For hazel eyes specifically, a variant in the OCA2 gene (a missense mutation that swaps one amino acid for another in the protein) has been associated with green and hazel eye color in Europeans. This variant is relatively rare globally. It appears in up to 11% of European populations, up to about 9% in Southwest and Central Asian groups, and at much lower frequencies elsewhere. When this variant pairs with certain other alleles on the same chromosome, it can nudge eye color away from solid brown toward the intermediate hazel and green range.
Because so many genes are involved, hazel eyes don’t follow simple inheritance rules. Two brown-eyed parents can have a hazel-eyed child if both carry the right combination of variants. And two hazel-eyed parents won’t necessarily produce hazel-eyed children. The outcome depends on which combination of dozens of genetic variants each parent passes along.
Hazel vs. Green vs. Amber
These three colors occupy overlapping territory, and even eye color experts don’t always agree on where to draw the lines. Here’s how they generally differ:
- Hazel: A visible mix of at least two colors (brown/gold and green) within the same iris, often with a sunburst pattern. The colors shift with lighting.
- Green: A more uniform cool-toned color across the iris without a strong brown or gold component near the pupil. Green eyes have less melanin than hazel and rely more heavily on light scattering for their color.
- Amber: A solid, warm golden-yellow or coppery tone without the green component.

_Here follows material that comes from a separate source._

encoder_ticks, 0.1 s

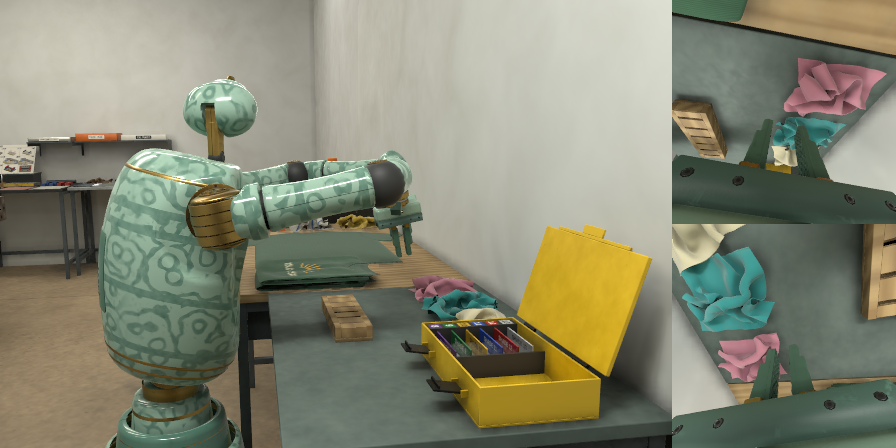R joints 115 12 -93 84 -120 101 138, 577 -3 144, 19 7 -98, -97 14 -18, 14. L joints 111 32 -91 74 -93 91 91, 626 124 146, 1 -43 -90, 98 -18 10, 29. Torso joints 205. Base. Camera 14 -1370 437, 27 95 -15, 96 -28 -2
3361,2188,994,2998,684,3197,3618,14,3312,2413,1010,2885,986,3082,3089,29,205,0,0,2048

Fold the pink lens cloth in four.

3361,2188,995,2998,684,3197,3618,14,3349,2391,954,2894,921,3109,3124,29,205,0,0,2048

Amber eyes have slightly more melanin than green but distribute it differently than hazel.
If you see distinct brown and green zones in the same iris, you’re almost certainly looking at hazel. If the iris reads as one relatively uniform shade, it’s more likely green or amber depending on the warmth of the tone.
Where Hazel Eyes Are Most Common
Hazel eyes are most frequently found in people of European, Middle Eastern, and North African descent. They’re relatively common in the United States, where population surveys put the prevalence around 18%. Globally, the figure drops to about 5%, making hazel less common than brown (which accounts for the vast majority of the world’s population) but more common than green, gray, or true amber.
The genetic variants linked to hazel eyes are concentrated in European and Southwest Asian populations, which tracks with where these eye colors appear most often. However, hazel eyes can and do appear in people of virtually any ethnic background, because the relevant gene variants exist at low frequencies across many populations worldwide.
Do Hazel Eyes Change Over a Lifetime?
Many babies are born with blue or gray eyes that darken over the first one to three years of life as melanin production ramps up. Some of those babies end up with hazel eyes once their melanin settles into the intermediate range. After early childhood, hazel eye color is generally stable, though the perceived shade continues to shift with lighting and surroundings throughout life.
In older adults, the iris can lose some pigment over decades, which occasionally makes hazel eyes appear slightly lighter or more green-dominant than they were at age 20. This change is gradual and subtle. Any sudden or dramatic shift in eye color at any age is worth getting checked, as it can signal changes in the iris that need medical attention.